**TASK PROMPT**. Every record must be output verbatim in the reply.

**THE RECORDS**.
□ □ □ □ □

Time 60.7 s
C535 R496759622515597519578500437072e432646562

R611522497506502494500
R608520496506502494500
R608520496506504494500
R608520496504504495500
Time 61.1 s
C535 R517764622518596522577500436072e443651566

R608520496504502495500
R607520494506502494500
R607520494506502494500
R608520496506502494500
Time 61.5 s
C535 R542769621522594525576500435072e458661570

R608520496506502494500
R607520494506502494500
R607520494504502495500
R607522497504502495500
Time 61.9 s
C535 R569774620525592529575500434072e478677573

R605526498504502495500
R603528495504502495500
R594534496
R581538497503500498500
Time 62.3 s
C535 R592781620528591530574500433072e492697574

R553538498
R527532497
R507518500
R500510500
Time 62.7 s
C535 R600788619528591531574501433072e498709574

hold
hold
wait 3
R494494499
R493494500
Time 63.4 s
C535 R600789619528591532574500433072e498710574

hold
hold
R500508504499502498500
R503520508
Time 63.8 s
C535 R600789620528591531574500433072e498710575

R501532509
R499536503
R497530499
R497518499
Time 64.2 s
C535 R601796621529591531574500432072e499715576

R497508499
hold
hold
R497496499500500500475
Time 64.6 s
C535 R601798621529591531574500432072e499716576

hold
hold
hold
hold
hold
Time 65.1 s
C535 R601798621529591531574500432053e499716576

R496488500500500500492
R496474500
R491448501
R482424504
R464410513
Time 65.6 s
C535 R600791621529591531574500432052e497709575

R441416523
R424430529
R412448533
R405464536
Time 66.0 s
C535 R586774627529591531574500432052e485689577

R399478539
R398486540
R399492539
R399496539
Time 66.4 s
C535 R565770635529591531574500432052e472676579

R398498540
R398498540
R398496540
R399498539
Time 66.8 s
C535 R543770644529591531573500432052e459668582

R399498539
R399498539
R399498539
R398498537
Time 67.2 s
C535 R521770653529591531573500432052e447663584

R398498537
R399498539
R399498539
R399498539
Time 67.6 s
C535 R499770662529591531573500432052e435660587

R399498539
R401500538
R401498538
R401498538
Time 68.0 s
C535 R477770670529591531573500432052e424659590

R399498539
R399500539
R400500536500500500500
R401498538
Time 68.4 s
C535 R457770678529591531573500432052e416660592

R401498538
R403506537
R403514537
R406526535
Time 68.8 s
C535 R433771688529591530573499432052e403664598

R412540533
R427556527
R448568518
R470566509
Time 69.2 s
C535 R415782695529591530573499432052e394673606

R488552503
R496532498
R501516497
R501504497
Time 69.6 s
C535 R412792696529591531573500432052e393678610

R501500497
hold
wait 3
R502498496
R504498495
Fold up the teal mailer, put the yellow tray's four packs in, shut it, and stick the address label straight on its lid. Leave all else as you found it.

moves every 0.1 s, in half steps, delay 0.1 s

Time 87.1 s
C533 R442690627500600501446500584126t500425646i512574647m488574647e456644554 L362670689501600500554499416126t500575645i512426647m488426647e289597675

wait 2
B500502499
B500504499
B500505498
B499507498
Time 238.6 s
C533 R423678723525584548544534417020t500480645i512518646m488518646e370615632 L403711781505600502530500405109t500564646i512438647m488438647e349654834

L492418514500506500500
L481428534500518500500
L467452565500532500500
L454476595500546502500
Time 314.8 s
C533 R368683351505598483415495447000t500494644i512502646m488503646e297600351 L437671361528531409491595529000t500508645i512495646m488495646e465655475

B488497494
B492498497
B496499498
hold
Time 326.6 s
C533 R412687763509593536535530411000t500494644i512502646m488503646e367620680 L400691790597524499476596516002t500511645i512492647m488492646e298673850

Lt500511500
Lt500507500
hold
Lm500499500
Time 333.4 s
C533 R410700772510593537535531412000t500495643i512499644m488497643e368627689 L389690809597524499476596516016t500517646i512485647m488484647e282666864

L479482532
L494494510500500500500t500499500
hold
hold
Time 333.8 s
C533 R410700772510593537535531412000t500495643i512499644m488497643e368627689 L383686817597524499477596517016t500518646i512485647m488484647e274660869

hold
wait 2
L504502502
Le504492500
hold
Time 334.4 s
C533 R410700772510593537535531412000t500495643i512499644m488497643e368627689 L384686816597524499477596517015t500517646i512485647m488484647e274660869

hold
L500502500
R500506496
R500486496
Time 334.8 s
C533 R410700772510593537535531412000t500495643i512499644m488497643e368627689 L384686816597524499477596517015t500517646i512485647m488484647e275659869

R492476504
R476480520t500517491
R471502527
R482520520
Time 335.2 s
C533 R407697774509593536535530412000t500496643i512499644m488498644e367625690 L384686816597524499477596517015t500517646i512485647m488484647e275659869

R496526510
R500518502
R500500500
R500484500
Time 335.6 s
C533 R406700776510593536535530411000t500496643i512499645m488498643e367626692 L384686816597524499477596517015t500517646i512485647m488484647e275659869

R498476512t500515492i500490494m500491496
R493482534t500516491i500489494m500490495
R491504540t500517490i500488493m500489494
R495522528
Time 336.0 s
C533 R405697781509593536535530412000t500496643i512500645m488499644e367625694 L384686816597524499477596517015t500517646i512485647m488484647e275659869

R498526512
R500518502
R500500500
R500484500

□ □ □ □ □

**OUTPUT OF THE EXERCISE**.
Time 60.7 s
C535 R496759622515597519578500437072e432646562

R611522497506502494500
R608520496506502494500
R608520496506504494500
R608520496504504495500
Time 61.1 s
C535 R517764622518596522577500436072e443651566

R608520496504502495500
R607520494506502494500
R607520494506502494500
R608520496506502494500
Time 61.5 s
C535 R542769621522594525576500435072e458661570

R608520496506502494500
R607520494506502494500
R607520494504502495500
R607522497504502495500
Time 61.9 s
C535 R569774620525592529575500434072e478677573

R605526498504502495500
R603528495504502495500
R594534496
R581538497503500498500
Time 62.3 s
C535 R592781620528591530574500433072e492697574

R553538498
R527532497
R507518500
R500510500
Time 62.7 s
C535 R600788619528591531574501433072e498709574

hold
hold
wait 3
R494494499
R493494500
Time 63.4 s
C535 R600789619528591532574500433072e498710574

hold
hold
R500508504499502498500
R503520508
Time 63.8 s
C535 R600789620528591531574500433072e498710575

R501532509
R499536503
R497530499
R497518499
Time 64.2 s
C535 R601796621529591531574500432072e499715576

R497508499
hold
hold
R497496499500500500475
Time 64.6 s
C535 R601798621529591531574500432072e499716576

hold
hold
hold
hold
hold
Time 65.1 s
C535 R601798621529591531574500432053e499716576

R496488500500500500492
R496474500
R491448501
R482424504
R464410513
Time 65.6 s
C535 R600791621529591531574500432052e497709575

R441416523
R424430529
R412448533
R405464536
Time 66.0 s
C535 R586774627529591531574500432052e485689577

R399478539
R398486540
R399492539
R399496539
Time 66.4 s
C535 R565770635529591531574500432052e472676579

R398498540
R398498540
R398496540
R399498539
Time 66.8 s
C535 R543770644529591531573500432052e459668582

R399498539
R399498539
R399498539
R398498537
Time 67.2 s
C535 R521770653529591531573500432052e447663584

R398498537
R399498539
R399498539
R399498539
Time 67.6 s
C535 R499770662529591531573500432052e435660587

R399498539
R401500538
R401498538
R401498538
Time 68.0 s
C535 R477770670529591531573500432052e424659590

R399498539
R399500539
R400500536500500500500
R401498538
Time 68.4 s
C535 R457770678529591531573500432052e416660592

R401498538
R403506537
R403514537
R406526535
Time 68.8 s
C535 R433771688529591530573499432052e403664598

R412540533
R427556527
R448568518
R470566509
Time 69.2 s
C535 R415782695529591530573499432052e394673606

R488552503
R496532498
R501516497
R501504497
Time 69.6 s
C535 R412792696529591531573500432052e393678610

R501500497
hold
wait 3
R502498496
R504498495
Fold up the teal mailer, put the yellow tray's four packs in, shut it, and stick the address label straight on its lid. Leave all else as you found it.

moves every 0.1 s, in half steps, delay 0.1 s

Time 87.1 s
C533 R442690627500600501446500584126t500425646i512574647m488574647e456644554 L362670689501600500554499416126t500575645i512426647m488426647e289597675

wait 2
B500502499
B500504499
B500505498
B499507498
Time 238.6 s
C533 R423678723525584548544534417020t500480645i512518646m488518646e370615632 L403711781505600502530500405109t500564646i512438647m488438647e349654834

L492418514500506500500
L481428534500518500500
L467452565500532500500
L454476595500546502500
Time 314.8 s
C533 R368683351505598483415495447000t500494644i512502646m488503646e297600351 L437671361528531409491595529000t500508645i512495646m488495646e465655475

B488497494
B492498497
B496499498
hold
Time 326.6 s
C533 R412687763509593536535530411000t500494644i512502646m488503646e367620680 L400691790597524499476596516002t500511645i512492647m488492646e298673850

Lt500511500
Lt500507500
hold
Lm500499500
Time 333.4 s
C533 R410700772510593537535531412000t500495643i512499644m488497643e368627689 L389690809597524499476596516016t500517646i512485647m488484647e282666864

L479482532
L494494510500500500500t500499500
hold
hold
Time 333.8 s
C533 R410700772510593537535531412000t500495643i512499644m488497643e368627689 L383686817597524499477596517016t500518646i512485647m488484647e274660869

hold
wait 2
L504502502
Le504492500
hold
Time 334.4 s
C533 R410700772510593537535531412000t500495643i512499644m488497643e368627689 L384686816597524499477596517015t500517646i512485647m488484647e274660869

hold
L500502500
R500506496
R500486496
Time 334.8 s
C533 R410700772510593537535531412000t500495643i512499644m488497643e368627689 L384686816597524499477596517015t500517646i512485647m488484647e275659869

R492476504
R476480520t500517491
R471502527
R482520520
Time 335.2 s
C533 R407697774509593536535530412000t500496643i512499644m488498644e367625690 L384686816597524499477596517015t500517646i512485647m488484647e275659869

R496526510
R500518502
R500500500
R500484500
Time 335.6 s
C533 R406700776510593536535530411000t500496643i512499645m488498643e367626692 L384686816597524499477596517015t500517646i512485647m488484647e275659869

R498476512t500515492i500490494m500491496
R493482534t500516491i500489494m500490495
R491504540t500517490i500488493m500489494
R495522528
Time 336.0 s
C533 R405697781509593536535530412000t500496643i512500645m488499644e367625694 L384686816597524499477596517015t500517646i512485647m488484647e275659869

R498526512
R500518502
R500500500
R500484500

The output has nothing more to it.